We will now couple the discussions of ordinary least squares, Ridge and Lasso regression with a statistical interpretation, that is we move from a linear algebra analysis to a statistical analysis. In particular, we will focus on what the regularization terms can result in. We will amongst other things show that the regularization parameter can reduce considerably the variance of the parameters \( \beta \).
The advantage of doing linear regression is that we actually end up with analytical expressions for several statistical quantities. Standard least squares and Ridge regression allow us to derive quantities like the variance and other expectation values in a rather straightforward way.
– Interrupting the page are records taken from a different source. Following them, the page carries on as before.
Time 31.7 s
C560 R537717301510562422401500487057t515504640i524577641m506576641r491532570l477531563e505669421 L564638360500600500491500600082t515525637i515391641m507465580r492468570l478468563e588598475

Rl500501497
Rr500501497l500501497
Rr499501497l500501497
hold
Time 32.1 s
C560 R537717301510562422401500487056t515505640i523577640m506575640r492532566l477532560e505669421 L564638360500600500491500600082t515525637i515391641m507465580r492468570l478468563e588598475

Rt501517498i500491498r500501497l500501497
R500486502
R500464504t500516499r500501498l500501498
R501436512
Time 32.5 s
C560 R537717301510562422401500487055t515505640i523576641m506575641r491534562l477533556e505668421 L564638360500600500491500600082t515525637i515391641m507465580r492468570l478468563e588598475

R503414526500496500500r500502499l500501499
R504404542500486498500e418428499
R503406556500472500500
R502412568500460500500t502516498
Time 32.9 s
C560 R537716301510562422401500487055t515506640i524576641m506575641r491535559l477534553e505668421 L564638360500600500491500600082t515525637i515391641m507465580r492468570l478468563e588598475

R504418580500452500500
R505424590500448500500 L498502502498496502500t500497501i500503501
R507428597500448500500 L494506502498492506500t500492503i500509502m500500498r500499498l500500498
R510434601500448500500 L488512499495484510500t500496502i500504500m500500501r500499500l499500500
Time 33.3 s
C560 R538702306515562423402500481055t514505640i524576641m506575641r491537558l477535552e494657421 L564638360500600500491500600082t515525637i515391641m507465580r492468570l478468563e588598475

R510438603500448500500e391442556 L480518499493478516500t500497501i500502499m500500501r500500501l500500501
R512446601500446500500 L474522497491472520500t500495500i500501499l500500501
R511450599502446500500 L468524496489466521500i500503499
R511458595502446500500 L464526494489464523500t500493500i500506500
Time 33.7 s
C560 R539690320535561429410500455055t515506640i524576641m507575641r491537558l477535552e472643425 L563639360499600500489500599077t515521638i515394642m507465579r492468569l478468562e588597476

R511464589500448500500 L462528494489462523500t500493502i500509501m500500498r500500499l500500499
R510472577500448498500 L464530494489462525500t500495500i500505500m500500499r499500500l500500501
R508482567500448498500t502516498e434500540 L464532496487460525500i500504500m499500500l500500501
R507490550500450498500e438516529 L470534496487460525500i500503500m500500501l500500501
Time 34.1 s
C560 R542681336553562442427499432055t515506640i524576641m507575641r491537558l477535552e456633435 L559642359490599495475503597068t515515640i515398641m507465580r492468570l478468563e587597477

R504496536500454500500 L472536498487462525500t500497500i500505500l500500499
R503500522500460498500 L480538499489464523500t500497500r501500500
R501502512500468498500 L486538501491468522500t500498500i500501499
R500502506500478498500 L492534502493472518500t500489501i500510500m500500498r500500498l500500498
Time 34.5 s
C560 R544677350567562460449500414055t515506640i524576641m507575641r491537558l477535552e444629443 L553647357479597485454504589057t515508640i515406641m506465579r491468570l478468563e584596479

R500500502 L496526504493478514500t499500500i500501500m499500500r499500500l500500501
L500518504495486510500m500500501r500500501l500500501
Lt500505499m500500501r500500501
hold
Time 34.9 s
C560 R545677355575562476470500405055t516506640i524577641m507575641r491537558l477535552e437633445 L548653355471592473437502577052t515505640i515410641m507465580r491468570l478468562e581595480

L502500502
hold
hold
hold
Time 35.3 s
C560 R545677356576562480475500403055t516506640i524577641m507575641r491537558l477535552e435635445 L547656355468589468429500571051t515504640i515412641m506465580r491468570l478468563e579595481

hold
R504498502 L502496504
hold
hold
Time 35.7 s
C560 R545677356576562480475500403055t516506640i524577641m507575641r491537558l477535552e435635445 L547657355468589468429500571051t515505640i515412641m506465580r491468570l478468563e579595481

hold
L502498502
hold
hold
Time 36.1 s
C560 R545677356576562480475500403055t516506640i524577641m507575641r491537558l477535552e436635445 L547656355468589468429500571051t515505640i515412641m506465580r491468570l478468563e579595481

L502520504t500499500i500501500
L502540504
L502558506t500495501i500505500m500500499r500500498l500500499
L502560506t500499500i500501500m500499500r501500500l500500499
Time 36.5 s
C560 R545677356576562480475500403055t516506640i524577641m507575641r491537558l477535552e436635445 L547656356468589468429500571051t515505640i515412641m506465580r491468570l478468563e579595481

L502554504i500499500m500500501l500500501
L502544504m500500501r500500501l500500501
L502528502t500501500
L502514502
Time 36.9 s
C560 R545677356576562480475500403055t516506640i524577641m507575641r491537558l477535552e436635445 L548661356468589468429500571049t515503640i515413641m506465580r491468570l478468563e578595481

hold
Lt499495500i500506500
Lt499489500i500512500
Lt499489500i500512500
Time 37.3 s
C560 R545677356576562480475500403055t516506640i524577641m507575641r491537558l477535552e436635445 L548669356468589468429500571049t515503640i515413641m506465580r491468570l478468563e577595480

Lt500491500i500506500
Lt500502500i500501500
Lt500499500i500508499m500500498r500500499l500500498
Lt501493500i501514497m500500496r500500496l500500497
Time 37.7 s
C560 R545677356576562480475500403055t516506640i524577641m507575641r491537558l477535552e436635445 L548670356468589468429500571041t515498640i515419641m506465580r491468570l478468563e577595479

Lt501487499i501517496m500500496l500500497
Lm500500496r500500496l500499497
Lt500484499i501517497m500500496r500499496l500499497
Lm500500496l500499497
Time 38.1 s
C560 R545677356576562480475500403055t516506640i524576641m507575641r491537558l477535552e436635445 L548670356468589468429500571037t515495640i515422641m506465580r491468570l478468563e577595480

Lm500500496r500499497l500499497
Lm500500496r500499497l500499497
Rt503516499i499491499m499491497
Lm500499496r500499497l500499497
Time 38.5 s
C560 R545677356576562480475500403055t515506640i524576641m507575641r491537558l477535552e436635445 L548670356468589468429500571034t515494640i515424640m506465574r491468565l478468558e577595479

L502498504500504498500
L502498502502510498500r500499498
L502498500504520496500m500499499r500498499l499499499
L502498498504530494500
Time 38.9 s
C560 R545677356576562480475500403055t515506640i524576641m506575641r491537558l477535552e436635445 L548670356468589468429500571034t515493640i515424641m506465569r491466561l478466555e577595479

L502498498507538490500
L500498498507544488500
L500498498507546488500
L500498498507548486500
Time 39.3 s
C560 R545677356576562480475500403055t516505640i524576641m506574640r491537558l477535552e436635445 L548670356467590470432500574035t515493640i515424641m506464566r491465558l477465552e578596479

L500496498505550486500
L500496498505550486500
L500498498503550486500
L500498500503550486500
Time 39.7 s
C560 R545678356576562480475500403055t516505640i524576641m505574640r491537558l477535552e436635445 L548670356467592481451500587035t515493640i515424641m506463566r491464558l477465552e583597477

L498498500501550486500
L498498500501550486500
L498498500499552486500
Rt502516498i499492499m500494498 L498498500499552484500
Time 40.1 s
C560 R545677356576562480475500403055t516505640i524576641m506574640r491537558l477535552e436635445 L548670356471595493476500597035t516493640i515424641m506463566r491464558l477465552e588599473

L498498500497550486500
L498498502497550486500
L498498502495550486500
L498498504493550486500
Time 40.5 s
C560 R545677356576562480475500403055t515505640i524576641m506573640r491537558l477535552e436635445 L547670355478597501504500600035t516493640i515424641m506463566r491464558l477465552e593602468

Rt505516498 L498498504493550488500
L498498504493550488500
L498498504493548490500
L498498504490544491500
It is assumed that \( \varepsilon_i \sim \mathcal{N}(0, \sigma^2) \) and the \( \varepsilon_{i} \) are independent, i.e.:
$$ \begin{align*} \mbox{Cov}(\varepsilon_{i_1}, \varepsilon_{i_2}) & = \left\{ \begin{array}{lcc} \sigma^2 & \mbox{if} & i_1 = i_2, \\ 0 & \mbox{if} & i_1 \not= i_2. \end{array} \right. \end{align*} $$The randomness of \( \varepsilon_i \) implies that \( \mathbf{y}_i \) is also a random variable. In particular, \( \mathbf{y}_i \) is normally distributed, because \( \varepsilon_i \sim \mathcal{N}(0, \sigma^2) \) and \( \mathbf{X}_{i,\ast} \, \boldsymbol{\beta} \) is a non-random scalar. To specify the parameters of the distribution of \( \mathbf{y}_i \) we need to calculate its first two moments.
Recall that \( \boldsymbol{X} \) is a matrix of dimensionality \( n\times p \). The notation above \( \mathbf{X}_{i,\ast} \) means that we are looking at the row number \( i \) and perform a sum over all values \( p \).